Huile bois : le rendu naturel par imprégnation
Contrairement au vernis, l’huile ne forme pas de film. Elle pénètre dans les pores du bois, le nourrit en profondeur et le protège de l’intérieur. Le toucher reste naturel, presque brut, et le veinage conserve toute sa profondeur visuelle. C’est la finition privilégiée pour ceux qui veulent un rendu chaleureux et authentique, loin de l’effet plastifié que peut donner un vernis mal posé.
Plusieurs familles cohabitent sur le marché. L’huile de lin, ancestrale, reste vulnérable à l’humidité et aux rayures. L’huile dure, enrichie en huile de tung et en résines végétales, offre une bien meilleure résistance à l’abrasion et constitue le choix logique pour un parquet ou un plan de travail. Les huiles biosourcées de nouvelle génération, à base d’eau, combinent faible odeur et performances techniques élevées.
L’entretien constitue le gros avantage de cette finition. Plus besoin de poncer toute la surface quand l’aspect se ternit : un simple nettoyage suivi d’une nouvelle couche localisée suffit à raviver le bois. En contrepartie, la fréquence d’entretien reste plus élevée qu’avec un vernis, généralement tous les six à douze mois pour les surfaces très sollicitées comme un plan de travail de cuisine.
Lasure : la solution dédiée au bois extérieur
La lasure joue dans une autre cour. C’est un produit pensé avant tout pour l’extérieur : bardages, volets, abris de jardin, menuiseries. Elle dépose un film microporeux qui laisse respirer le bois tout en le protégeant des UV et des intempéries. Cette respirabilité évite l’accumulation d’humidité entre le bois et la couche protectrice, problème classique des finitions trop étanches.
Attention à une idée reçue répandue : seules les lasures teintées protègent réellement contre les UV. Les versions incolores laissent passer le rayonnement solaire et n’empêchent pas le grisaillement à long terme. Pour un bardage exposé plein sud, mieux vaut opter pour une teinte, quitte à la choisir proche du ton naturel du bois.
La lasure se déconseille fortement sur les surfaces horizontales extérieures, type terrasses, où l’eau stagne et finit par décoller le film. Sur ce type de support, on bascule vers un saturateur, produit non filmogène à base d’huiles. Côté entretien, comptez trois à six ans entre deux applications sur surfaces verticales, à condition d’appliquer deux à trois couches lors de la pose initiale.

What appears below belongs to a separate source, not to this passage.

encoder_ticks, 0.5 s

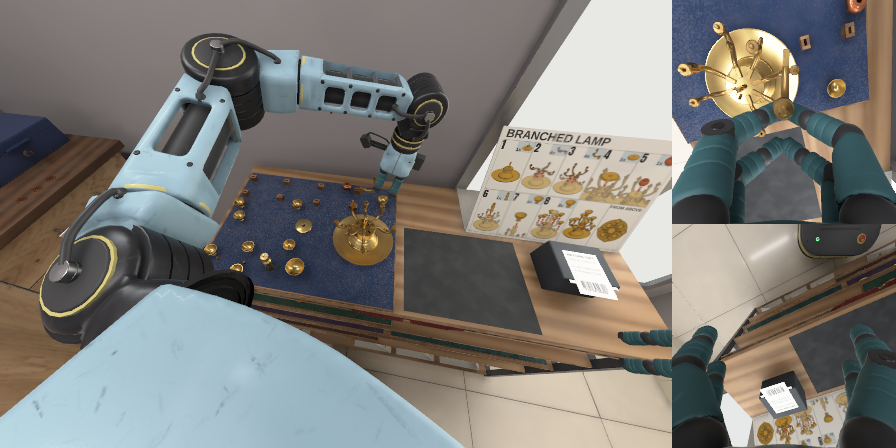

Comment trancher selon votre projet ?
Le bon réflexe consiste à partir de l’usage avant de regarder les produits. Pour vous orienter rapidement, voici les correspondances les plus courantes entre support et finition adaptée :
- Parquet ou escalier intérieur fortement sollicité : vitrificateur (vernis renforcé) ou huile dure
- Meuble en bois d’intérieur, table, étagère : vernis classique ou huile, selon l’aspect souhaité
- Plan de travail de cuisine en bois massif : huile dure, plus facile à retoucher au quotidien
- Bardage, volets, palissades : lasure teintée microporeuse
- Terrasse extérieure : saturateur à base d’huile (et non lasure ni vernis)
- Bois exotiques type teck ou olivier : huile, car ces essences grasses font décoller les vernis
Un dernier point souvent négligé : la compatibilité entre produits. Si vous appliquez un vernis sur un bois déjà huilé ou lasuré sans remise à nu préalable, le résultat sera désastreux. Comptez sur un ponçage complet en cas de changement de finition, ou tenez-vous à la même famille de produits lors des entretiens.